The panel, which has 15 members including teachers, administrators, parents, and politicians, will have a wide writ to review not only Common Core’s content but also the state’s curriculum and its standardized tests. Some of the names on the panel are national education figures: Randi Weingarten is president of the American Federation of Teachers, the country’s second-largest teachers union, and Geoffrey Canada is president of the Harlem Children’s Zone and was notable as a central figure in the landmark education documentary “Waiting for Superman.”

“I have spoken to parents, teachers, superintendents, and school boards, all across the state and I know that the situation is critical – I have heard the message clearly: we must take action and we must take action now to fix our schools,” Cuomo said in a speech announcing the panel. “The agenda of the Task Force is straight forward and clear: to overhaul the Common Core system – to do a total reboot.”

Cuomo has defended Common Core in the past, and even when criticizing it he has focused on the standards’ implementation rather than content.

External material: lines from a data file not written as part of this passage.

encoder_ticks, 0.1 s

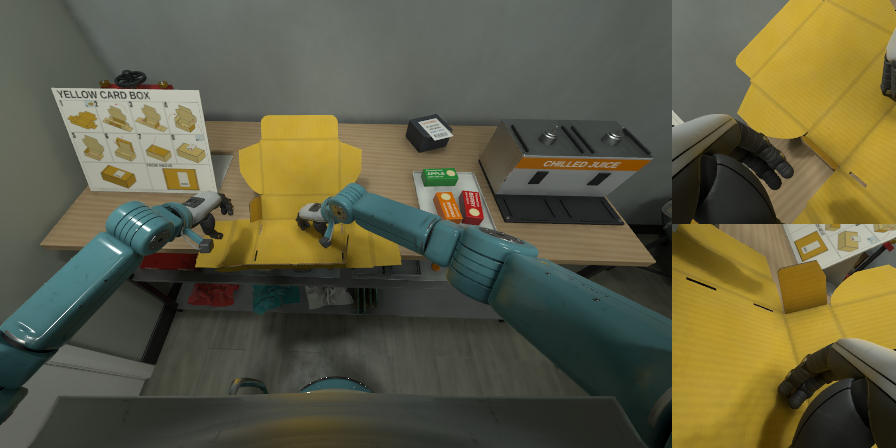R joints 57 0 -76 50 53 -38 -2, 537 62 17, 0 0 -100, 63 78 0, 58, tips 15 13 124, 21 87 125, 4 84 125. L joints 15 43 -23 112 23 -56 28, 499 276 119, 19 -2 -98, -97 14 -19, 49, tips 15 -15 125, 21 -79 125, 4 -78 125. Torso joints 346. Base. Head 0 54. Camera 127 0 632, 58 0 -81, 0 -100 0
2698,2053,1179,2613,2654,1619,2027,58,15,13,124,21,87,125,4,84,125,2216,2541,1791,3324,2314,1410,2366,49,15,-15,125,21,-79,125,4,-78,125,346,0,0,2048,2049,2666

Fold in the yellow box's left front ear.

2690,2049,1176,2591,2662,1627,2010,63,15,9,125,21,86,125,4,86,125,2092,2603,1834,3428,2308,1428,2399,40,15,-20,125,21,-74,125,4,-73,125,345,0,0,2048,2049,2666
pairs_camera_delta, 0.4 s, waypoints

Now, though, Cuomo is voicing many of the same criticisms of Common Core that more conservative critics have been making for years. (RELATED: Andrew Cuomo Says Common Core Is ‘Not Working’)

“There is nothing ‘Common’ about our state,” he said. “We should have New York standards developed by New York state and local professionals for New York’s students.”

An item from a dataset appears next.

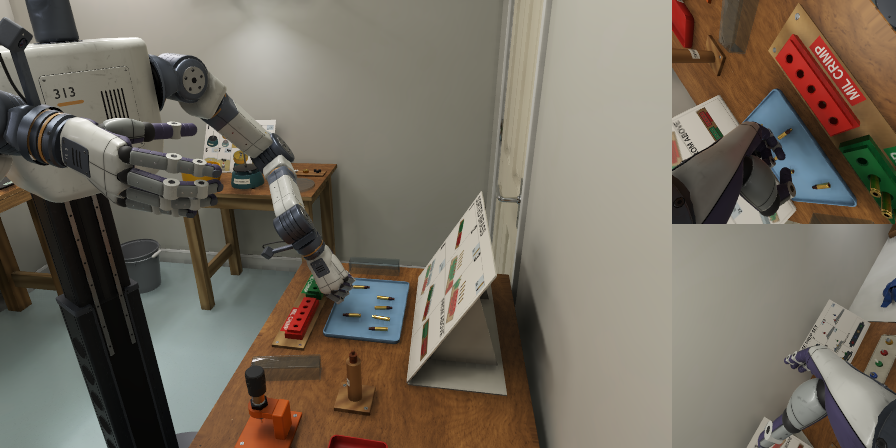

Cuomo’s increasingly critical tone shows how eager he is to stem a tide of backlash that has been stronger in New York than perhaps any other state.

While many states saw limited opt-outs of Common Core-based standardized tests last spring, in New York the boycotts were a true mass movement, with about 20 percent of students refusing their exams. Besides undermining the validity of standardized tests by removing such a large chunk of the student body, the boycott also imperils millions of dollars in education funding New York receives from the federal government, because No Child Left Behind requires states to test at least 95 percent of students in math and reading in grades 3-8.

The backlash against Common Core in New York is especially notable because of the state’s strong Democratic tilt. Until now, most of Common Core’s difficulties had been in Republican states while Democratic ones largely held firm.

Despite Cuomo’s sharp rhetoric, though, some Common Core critics expect little to change, except maybe the name. There have already been several efforts to review Common Core in the state, and none of them produced substantive changes in the end. While the new panel is tasked with making recommendations, since they exist solely through an executive order by Cuomo there is no guarantee their suggestions will be adopted.

“I think it’s showboating,” Brooklyn College education professor David Bloomfield told Politico New York. Several teachers told Albany’s News10 that while the new panel will address a large number of issues, it won’t look at the one thing teachers care most about: Curbing the use of standardized tests to evaluate teachers. Cuomo has aggressively defended the use of evaluations tied to tests to hold teachers accountable.

New York Board of Regents chief Merryl Tisch has admitted that New York may simply change the name of Common Core to something more New York-centric to get away from the “politicization” of the term. (RELATED: New York Officials Think Common Core Name Change Will Totally Fool Everybody)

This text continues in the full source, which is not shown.